Het kerkgebouw in Limburg

In "de geschiedenis van het bisdom Roermond van Jos Habets uit 1875, deel I", staat op de pagina's 313-328 veel informatie over het kerkgebouw, de inrichting en de geschiedenis daarvan in Limburg. Hieronder een uittreksel daarvan.

Overige informatie over geschiedenis katholieke kerk in Limburg (meest Habets)
Externe site over Kerken in Limburg (Engelstalig)

Eerste kerken

De eerste stenen kerken waren doorgaans zeer eenvoudige, langwerpig-vierkante gebouwen met een smal, halfrond gesloten koor voor de geestelijken. De vensters waren klein, rondbogig en met een houten hekwerk of soms ook met glas voorzien. De muren zijn meestal herkenbaar aan hun ruw metselwerk en het onregelmatig verband van de steenlagen. (opus incertum). Vaak zijn er bouwstoffen van oudere gebouwen uit de Romeinse tijd gebruikt. In de tegenwoordige kerkgebouwen van St. Servaas te Maastricht, Susteren, Mesch, Welten, Borgharen, Limbricht, Broeksittard en Herten zijn nog brokstukken te herkennen van zeer oude gebouwen.

Romaanse stijl

Sint Servaaskerk Maastricht (1171, oorspronkelijk Kapittelkerk) en St. Janstoren (omstreeks 1320, oorspronkelijk katholieke parochiekerk, later Ned. Hervormd)

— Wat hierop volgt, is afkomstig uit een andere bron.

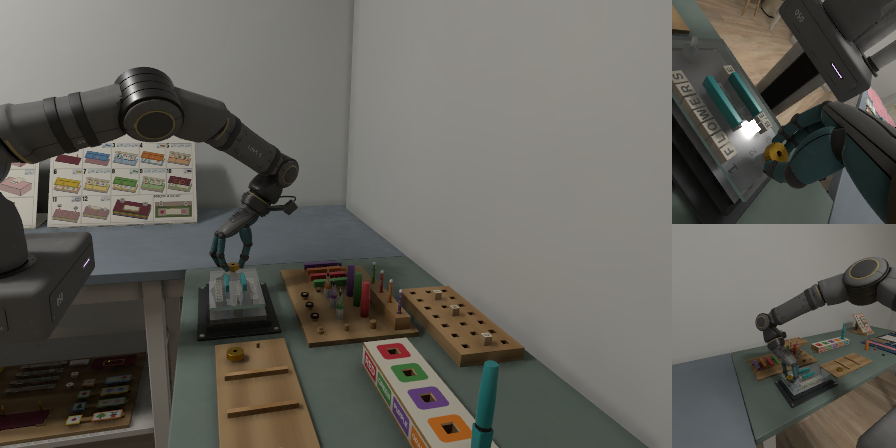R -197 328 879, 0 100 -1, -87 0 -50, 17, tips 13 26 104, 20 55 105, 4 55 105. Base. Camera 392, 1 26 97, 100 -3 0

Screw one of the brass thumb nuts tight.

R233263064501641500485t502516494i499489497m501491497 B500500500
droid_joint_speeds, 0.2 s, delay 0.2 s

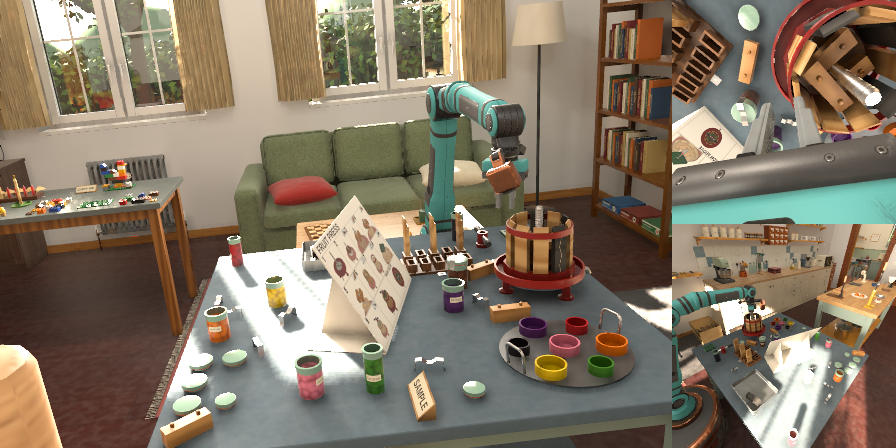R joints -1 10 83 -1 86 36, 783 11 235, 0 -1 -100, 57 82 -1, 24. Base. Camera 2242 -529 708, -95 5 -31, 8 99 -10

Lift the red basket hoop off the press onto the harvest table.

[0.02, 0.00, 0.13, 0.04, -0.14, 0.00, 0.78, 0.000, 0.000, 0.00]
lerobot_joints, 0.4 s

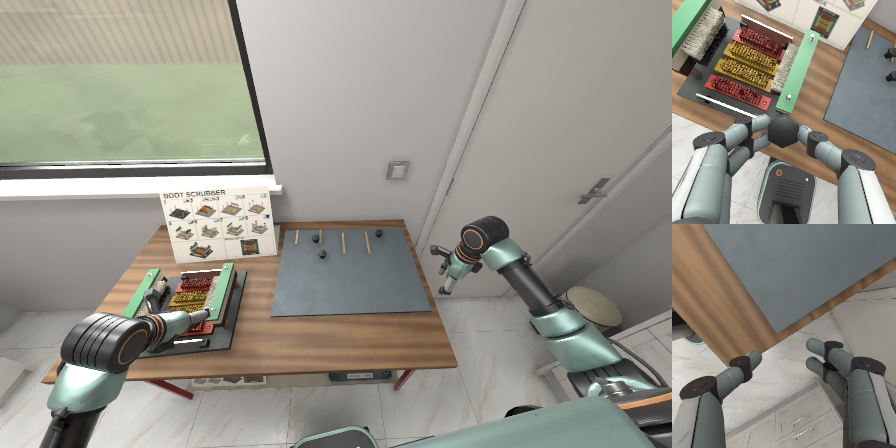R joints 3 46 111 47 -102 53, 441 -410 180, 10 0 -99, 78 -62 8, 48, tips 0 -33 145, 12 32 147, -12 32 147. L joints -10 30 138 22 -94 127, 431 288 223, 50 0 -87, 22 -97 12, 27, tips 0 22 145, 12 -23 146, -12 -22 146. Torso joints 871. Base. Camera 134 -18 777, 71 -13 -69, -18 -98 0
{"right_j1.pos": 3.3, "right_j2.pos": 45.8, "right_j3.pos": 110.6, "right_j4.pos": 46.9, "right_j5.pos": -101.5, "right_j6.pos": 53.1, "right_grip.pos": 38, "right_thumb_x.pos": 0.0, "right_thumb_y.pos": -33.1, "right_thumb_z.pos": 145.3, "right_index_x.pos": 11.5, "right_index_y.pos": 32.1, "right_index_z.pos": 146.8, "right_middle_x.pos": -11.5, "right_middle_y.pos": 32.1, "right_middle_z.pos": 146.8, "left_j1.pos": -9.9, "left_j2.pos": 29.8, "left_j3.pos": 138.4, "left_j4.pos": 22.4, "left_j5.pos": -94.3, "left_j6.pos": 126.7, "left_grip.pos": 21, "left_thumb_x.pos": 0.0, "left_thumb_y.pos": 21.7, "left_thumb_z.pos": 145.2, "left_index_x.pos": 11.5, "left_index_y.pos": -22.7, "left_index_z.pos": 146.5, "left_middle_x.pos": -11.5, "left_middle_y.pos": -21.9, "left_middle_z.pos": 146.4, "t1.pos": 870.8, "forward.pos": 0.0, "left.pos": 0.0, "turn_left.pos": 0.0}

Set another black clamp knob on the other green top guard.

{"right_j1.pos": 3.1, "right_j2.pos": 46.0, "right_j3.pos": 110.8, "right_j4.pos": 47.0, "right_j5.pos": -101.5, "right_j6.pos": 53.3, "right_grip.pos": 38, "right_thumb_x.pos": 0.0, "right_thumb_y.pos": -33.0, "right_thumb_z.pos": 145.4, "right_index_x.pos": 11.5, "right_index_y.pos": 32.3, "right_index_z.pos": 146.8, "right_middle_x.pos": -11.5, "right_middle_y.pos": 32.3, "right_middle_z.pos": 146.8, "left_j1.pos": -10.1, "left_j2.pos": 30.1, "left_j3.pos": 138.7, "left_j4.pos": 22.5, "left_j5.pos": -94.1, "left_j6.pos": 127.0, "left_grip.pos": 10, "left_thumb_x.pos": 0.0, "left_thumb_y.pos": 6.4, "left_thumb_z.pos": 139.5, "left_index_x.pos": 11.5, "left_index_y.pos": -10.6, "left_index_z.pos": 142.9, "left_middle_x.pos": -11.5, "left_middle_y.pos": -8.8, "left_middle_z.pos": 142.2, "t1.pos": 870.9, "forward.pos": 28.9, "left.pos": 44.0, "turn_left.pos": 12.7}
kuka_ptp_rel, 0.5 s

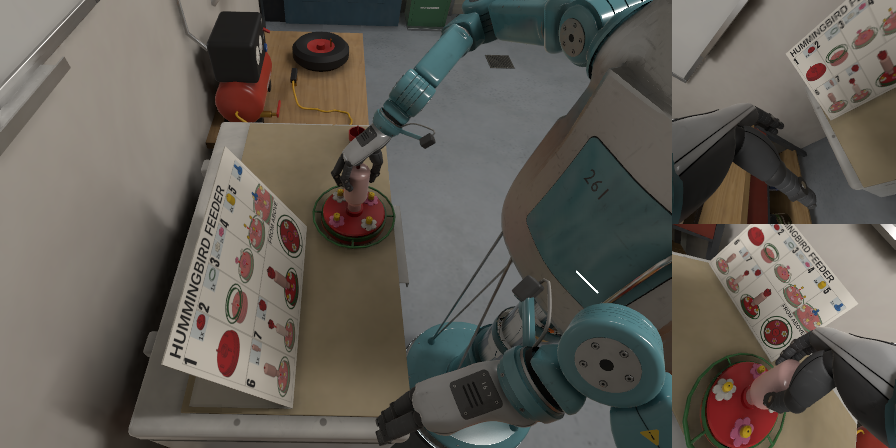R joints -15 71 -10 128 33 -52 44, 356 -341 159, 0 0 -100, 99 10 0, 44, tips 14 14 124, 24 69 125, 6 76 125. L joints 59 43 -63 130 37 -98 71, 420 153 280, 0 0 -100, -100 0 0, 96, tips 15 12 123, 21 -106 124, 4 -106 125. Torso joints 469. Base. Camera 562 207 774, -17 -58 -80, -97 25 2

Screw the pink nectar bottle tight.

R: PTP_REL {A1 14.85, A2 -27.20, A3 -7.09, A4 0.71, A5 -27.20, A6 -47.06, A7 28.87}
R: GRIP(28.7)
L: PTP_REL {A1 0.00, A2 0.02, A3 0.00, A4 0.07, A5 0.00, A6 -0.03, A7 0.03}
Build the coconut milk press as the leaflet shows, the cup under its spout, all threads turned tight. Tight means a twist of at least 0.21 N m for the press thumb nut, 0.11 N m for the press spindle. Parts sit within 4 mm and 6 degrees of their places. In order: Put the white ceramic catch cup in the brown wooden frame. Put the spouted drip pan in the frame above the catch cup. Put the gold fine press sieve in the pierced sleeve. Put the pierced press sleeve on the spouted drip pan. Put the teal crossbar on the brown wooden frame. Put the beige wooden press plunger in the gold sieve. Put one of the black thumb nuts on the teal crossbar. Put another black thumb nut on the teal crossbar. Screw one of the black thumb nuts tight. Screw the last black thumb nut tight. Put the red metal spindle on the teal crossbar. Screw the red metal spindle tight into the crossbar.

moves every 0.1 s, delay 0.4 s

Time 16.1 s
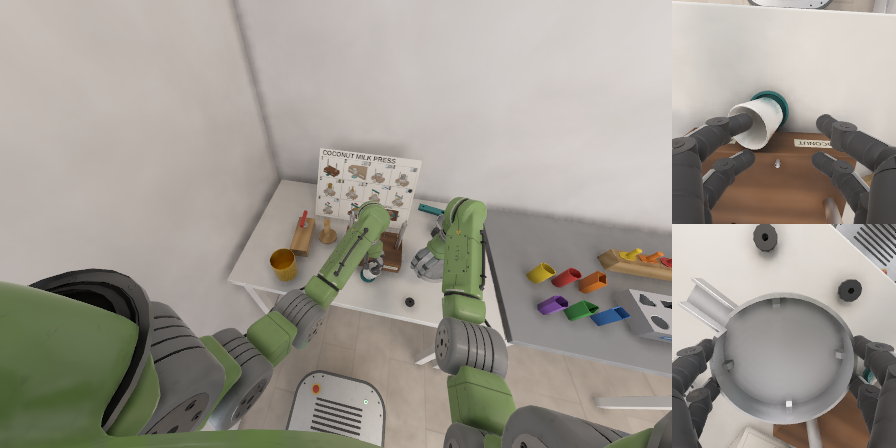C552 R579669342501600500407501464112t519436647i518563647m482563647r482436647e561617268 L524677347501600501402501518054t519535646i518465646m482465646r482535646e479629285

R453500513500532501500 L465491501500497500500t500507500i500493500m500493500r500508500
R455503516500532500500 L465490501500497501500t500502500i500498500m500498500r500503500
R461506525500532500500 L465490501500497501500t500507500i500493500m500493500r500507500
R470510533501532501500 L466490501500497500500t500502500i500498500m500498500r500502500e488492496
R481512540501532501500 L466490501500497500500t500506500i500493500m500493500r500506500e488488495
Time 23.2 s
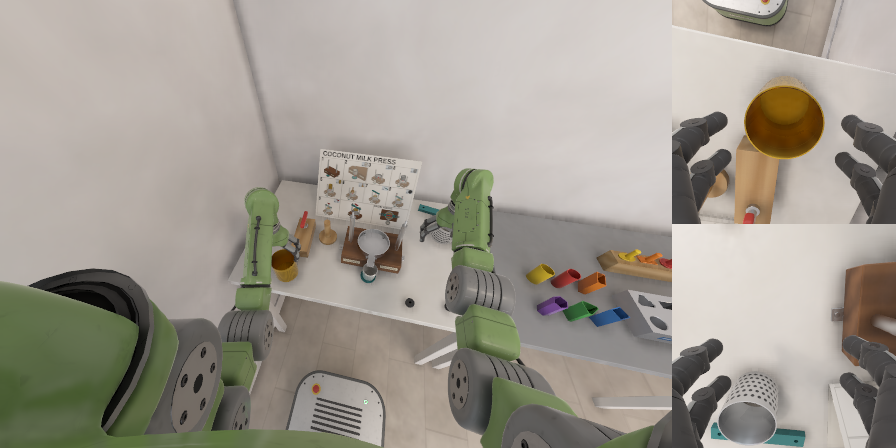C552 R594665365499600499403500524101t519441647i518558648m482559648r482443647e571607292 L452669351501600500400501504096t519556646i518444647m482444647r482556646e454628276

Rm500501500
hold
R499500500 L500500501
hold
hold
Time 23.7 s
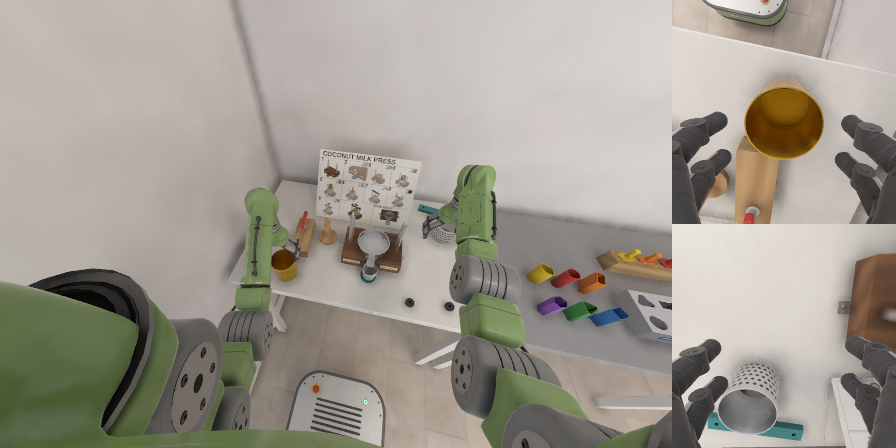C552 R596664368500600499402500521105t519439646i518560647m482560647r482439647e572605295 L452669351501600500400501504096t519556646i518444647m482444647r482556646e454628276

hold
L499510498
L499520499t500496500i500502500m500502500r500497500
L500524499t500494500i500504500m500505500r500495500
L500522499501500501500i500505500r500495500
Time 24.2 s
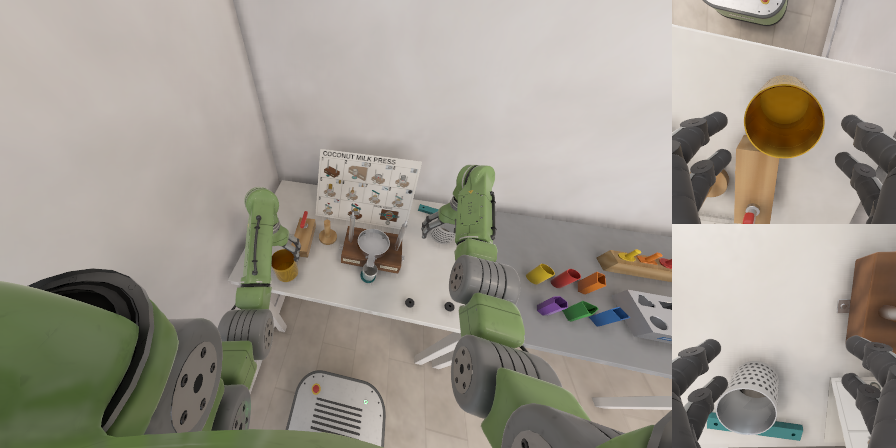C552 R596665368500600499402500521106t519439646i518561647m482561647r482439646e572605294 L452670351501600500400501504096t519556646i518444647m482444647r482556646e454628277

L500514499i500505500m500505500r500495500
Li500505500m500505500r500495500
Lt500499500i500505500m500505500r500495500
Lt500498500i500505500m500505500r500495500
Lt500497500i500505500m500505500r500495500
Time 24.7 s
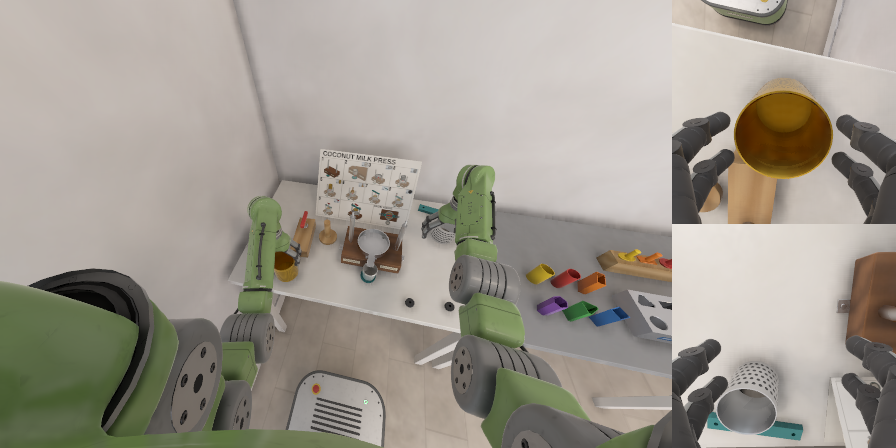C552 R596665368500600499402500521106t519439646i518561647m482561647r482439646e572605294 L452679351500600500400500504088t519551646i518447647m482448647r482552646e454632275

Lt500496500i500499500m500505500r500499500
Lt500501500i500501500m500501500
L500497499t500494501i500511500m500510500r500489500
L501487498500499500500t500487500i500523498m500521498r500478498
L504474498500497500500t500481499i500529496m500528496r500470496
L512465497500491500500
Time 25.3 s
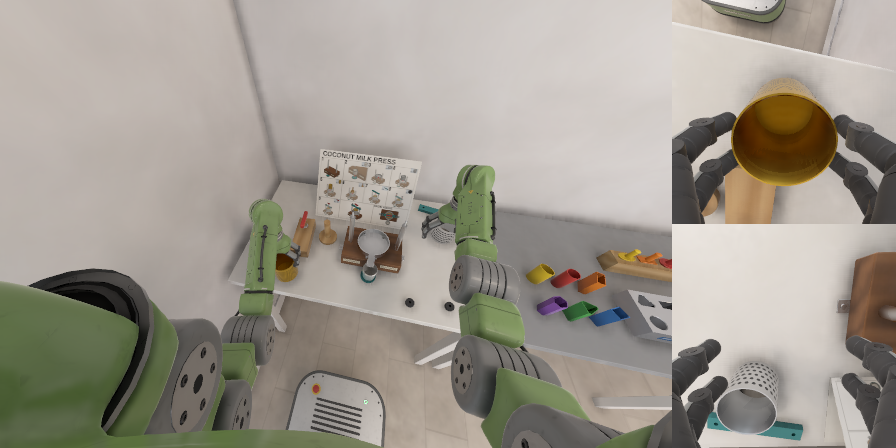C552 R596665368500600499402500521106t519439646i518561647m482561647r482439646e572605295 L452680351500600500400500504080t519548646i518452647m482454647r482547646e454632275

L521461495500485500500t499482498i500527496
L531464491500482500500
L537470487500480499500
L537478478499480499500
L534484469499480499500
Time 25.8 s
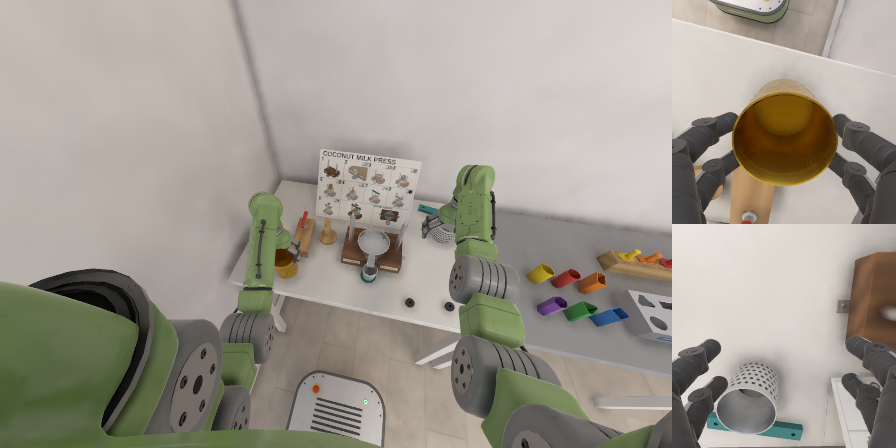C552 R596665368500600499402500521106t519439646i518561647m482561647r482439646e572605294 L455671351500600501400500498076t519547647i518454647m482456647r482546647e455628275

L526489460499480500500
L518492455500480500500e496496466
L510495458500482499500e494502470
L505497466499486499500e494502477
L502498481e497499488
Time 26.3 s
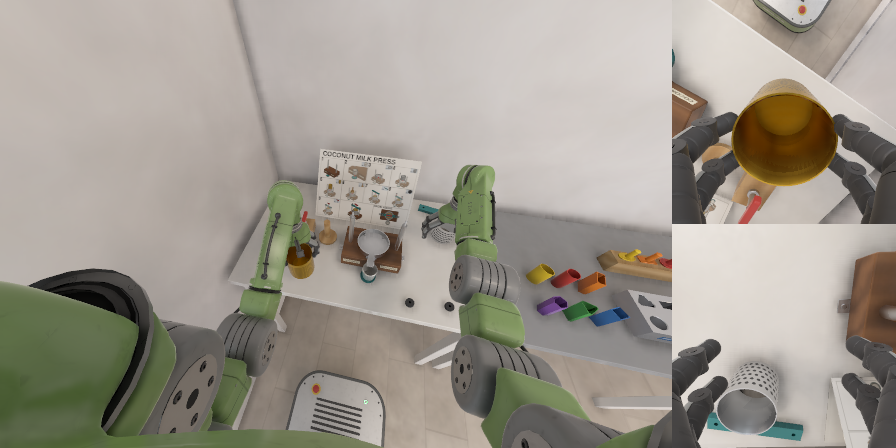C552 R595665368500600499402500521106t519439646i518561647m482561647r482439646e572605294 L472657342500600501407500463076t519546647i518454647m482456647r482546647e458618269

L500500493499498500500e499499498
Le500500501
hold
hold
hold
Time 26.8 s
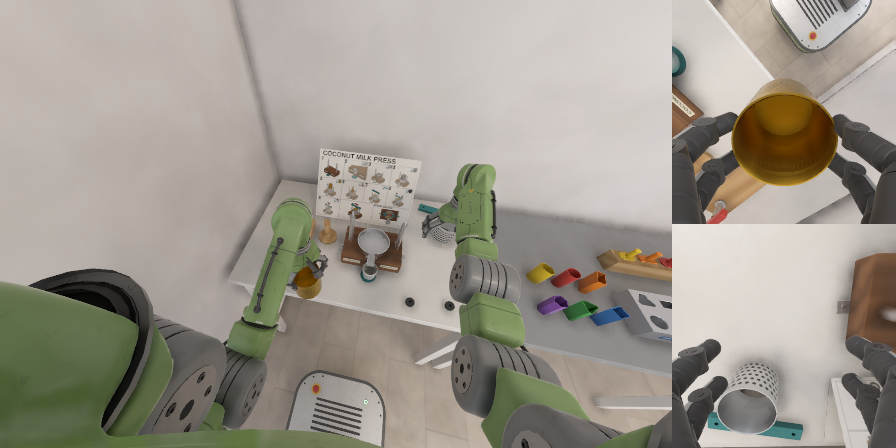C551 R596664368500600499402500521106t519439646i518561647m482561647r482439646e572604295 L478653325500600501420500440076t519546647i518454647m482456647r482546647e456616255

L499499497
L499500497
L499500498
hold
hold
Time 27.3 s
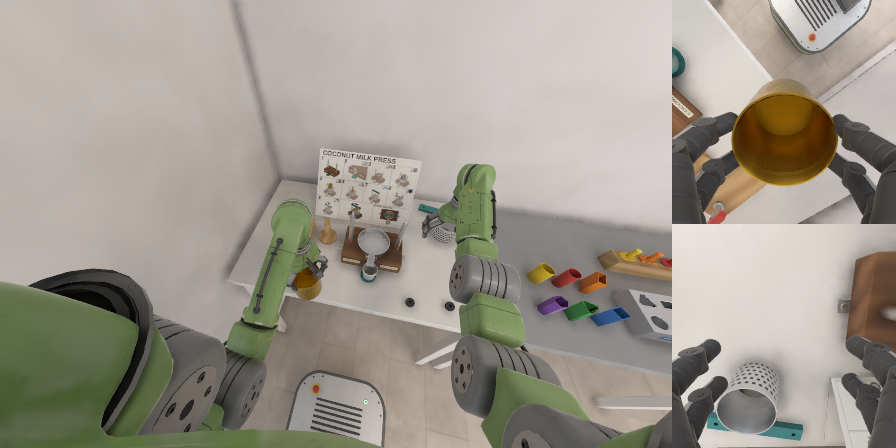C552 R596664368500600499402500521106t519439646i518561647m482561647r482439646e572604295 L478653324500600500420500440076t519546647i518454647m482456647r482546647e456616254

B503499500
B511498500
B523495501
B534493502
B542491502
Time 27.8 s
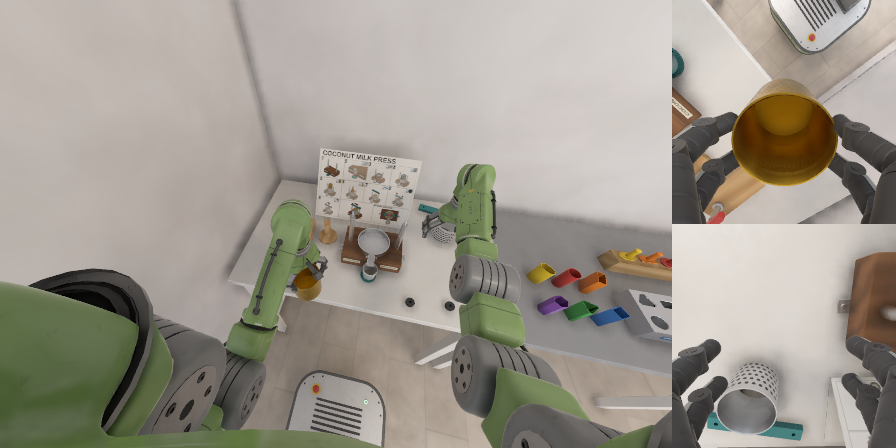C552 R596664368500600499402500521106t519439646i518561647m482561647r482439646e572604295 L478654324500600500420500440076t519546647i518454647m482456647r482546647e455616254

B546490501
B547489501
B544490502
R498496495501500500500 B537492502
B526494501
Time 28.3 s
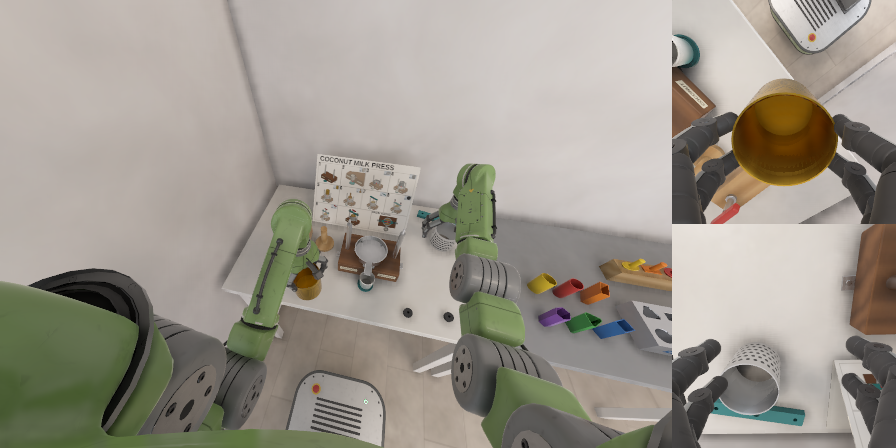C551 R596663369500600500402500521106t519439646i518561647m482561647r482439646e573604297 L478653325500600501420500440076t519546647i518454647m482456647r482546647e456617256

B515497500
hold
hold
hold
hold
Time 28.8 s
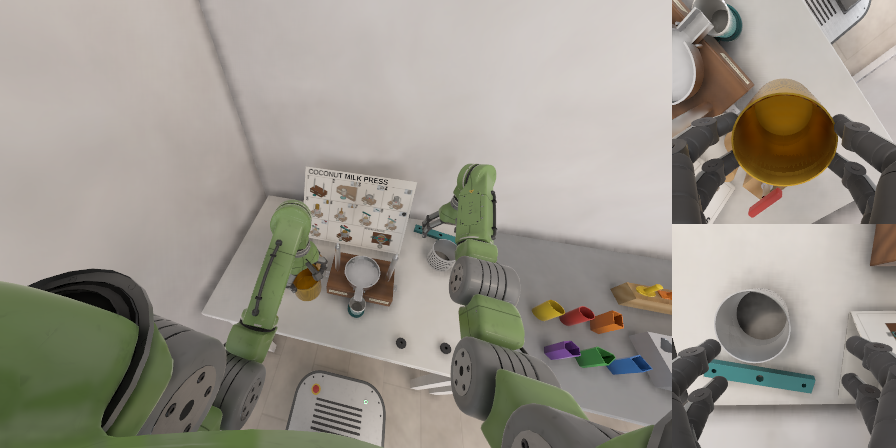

In de elfde eeuw werden de kerken degelijker en sierlijker. Deze Romaanse stijl duurde tot in de dertiende eeuw. Zowel de stenen als het muurwerk werden meer regelmatig, De basisbouwstof was tufsteen die uit de omgeving van Luik, 's Hertogenraedt of Aken kwam. Mergel werd in die tijd nog niet gebruikt. Deze kerken waren doorgaans met het koor naar het oosten gericht en hadden de vorm van een Latijns kruis. De Romaanse bouwstijl onderscheidt zich door het veelvuldige gebruik van horizontale lijnen en halfcirkelvormige of ronde bogen aan de ingangen, vensters en gewelven. De stijl is ernstig en van een majestueuse eenvoud, maar ziet er in het algemeen wat somber en massief uit. De muren zijn dik, de vensters klein, de zuilen zwaar en er zijn breed gespannen bogen. Voorbeelden: De O.l. Vrouwe kerk van Maastricht, die van het seminarie van Rolduc, de parochiekerken van Susteren, Asselt, Odiliënberg en het koor en middenschip van de St. Servaas in Maastricht.

Overgang naar gothiek

Munsterkerk Roermond (1218)

Vanaf het einde van de twaalfde eeuw ontstond er een overgangsstijl tot halverwege de dertiende eeuw. Je ziet nu zowel ronde als spitse bogen. Dergelijke gebouwen hebben een minder regelmatig en rustig voorkomen. Voorbeelden zijn de Munsterkerk van Roermond en het koor van de parochiekerk van Herkenbosch. Beide kerken zijn in mergelsteen gebouwd.

Gothiek

Kathedraal St. Christoffel Roermond (1410).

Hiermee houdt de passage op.